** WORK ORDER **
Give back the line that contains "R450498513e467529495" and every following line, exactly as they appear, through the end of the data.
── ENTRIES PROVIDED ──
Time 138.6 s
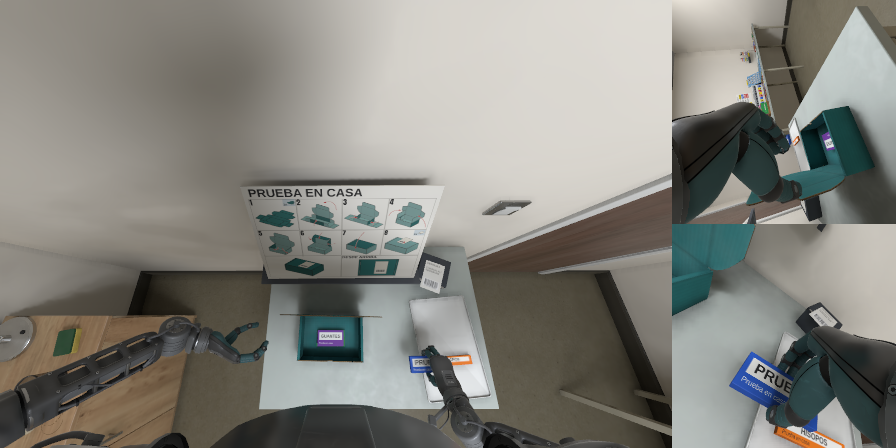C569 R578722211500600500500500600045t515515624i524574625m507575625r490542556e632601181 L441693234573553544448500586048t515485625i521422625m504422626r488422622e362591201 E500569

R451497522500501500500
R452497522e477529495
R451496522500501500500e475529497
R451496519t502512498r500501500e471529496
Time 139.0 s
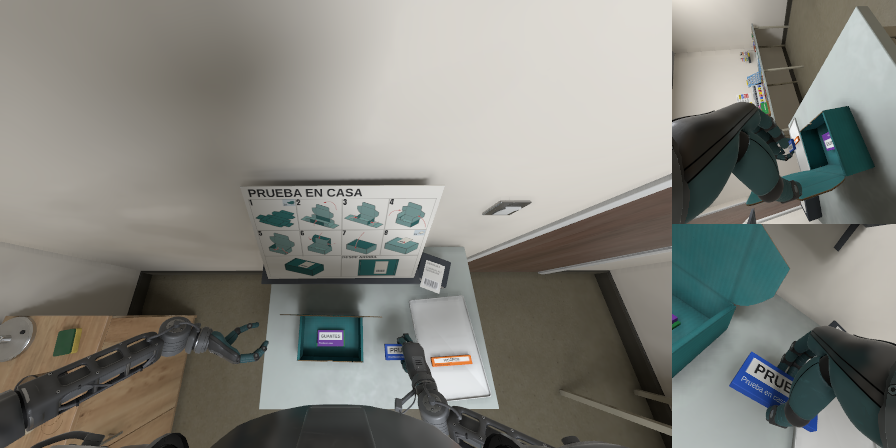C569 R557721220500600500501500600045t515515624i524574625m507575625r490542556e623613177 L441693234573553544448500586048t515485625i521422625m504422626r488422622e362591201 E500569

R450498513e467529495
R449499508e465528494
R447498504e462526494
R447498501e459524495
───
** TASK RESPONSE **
R450498513e467529495
R449499508e465528494
R447498504e462526494
R447498501e459524495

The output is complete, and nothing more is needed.